Через неделю после выхода из Лимы на корабле вспыхнула лихорадка, от которой умерла почти треть экипажа «Глории-а-Дьос». Еще столько же были больны или умирали. Слухи о болезни заставили разбежаться почти всех зрителей в порту, но у некоторых жадность оказалась сильнее страха, и они подплывали к кораблю на лодках и предлагали свежие фрукты и продукты.
По самым скромным подсчетам, «Глория-а-Дьос» 6ыл самым большим кораблем, который видел Армитедж. Но выглядел он чрезвычайно неуклюже из-за высоких надстроек в форме башен, возведенных на корме и носу. Хотя три его мачты были местами поломаны, а паруса потрепаны и порваны штормами, но барельеф на корме галиона, рисующий картину торжества святого Габриэля над демоном Аполлионом, переливался яркими красками и был щедро позолочен.

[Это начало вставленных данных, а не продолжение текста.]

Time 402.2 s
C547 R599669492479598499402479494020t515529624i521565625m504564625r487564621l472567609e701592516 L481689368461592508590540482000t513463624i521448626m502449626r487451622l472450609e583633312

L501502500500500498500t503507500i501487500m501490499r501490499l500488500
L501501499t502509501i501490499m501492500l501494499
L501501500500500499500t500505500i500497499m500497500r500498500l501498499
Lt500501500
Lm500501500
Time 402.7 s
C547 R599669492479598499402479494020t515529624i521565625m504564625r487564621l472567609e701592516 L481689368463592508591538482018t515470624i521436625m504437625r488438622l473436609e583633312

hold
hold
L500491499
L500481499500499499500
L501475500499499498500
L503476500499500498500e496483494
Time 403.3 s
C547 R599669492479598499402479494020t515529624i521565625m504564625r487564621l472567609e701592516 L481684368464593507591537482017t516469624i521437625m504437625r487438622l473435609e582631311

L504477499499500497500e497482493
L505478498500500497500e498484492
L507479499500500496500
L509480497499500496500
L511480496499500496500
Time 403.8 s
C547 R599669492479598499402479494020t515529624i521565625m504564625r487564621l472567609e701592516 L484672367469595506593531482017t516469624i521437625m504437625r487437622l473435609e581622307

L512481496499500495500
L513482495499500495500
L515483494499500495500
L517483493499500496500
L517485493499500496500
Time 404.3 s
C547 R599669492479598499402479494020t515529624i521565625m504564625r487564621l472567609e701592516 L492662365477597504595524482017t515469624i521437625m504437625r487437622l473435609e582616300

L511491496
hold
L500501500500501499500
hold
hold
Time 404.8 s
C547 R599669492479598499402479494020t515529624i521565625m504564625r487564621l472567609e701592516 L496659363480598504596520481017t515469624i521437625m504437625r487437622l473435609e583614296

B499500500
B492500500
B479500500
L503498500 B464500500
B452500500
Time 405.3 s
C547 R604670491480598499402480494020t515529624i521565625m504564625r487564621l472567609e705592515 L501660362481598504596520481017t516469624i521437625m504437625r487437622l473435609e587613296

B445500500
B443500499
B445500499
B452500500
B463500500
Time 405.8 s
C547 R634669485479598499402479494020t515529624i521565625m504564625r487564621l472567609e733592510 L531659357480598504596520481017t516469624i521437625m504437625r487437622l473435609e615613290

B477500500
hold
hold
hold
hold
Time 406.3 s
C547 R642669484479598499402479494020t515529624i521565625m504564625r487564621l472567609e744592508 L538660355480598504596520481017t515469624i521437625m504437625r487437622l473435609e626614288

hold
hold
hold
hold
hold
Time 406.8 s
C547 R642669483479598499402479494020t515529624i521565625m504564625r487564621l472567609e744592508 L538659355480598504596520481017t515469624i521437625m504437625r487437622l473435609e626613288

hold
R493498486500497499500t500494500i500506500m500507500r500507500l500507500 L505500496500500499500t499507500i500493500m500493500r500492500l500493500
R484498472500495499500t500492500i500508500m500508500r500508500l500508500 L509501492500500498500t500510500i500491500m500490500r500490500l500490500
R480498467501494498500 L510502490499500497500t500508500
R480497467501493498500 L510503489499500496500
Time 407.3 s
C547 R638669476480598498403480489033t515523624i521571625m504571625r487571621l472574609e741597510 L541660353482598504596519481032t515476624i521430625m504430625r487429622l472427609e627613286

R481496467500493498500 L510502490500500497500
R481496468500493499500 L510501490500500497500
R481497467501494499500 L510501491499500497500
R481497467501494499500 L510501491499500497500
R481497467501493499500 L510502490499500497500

Над золотым галионом развевалось личное знамя командовавшего им генерала. Любопытно, что испанцы чаще всего доверяли командование такими большими судами военным офицерам. Личное знамя смотрелось необычайно красиво. На нем были изображены три черных головы мавров на фоне диагональных голубых и золотых полос.
— Фу! — Портовый врач Гонсало де Эрреро зажал нос, набухший и покрасневший от слишком разгульной жизни. — Да здесь, похоже, и правда дело плохо.
Когда карантинные власти и лютеранин поднялись на борт, начался отлив, и «Глория-а-Дьос» почти села на дно под пронзительные вопли чаек, крачек и других морских птиц.
Армитедж, из последних сил сдерживая приступ рвоты, увидел, что палубу корабля с сокровищами можно было сравнить только со свинарником. Капитанский мостик тоже выглядел довольно жалко, хотя там и было почище. Там, на мостике, под ярким желтым навесом стоял генерал-лейтенант Энрико де Браганса — португалец, многие из которых служили в испанских войсках.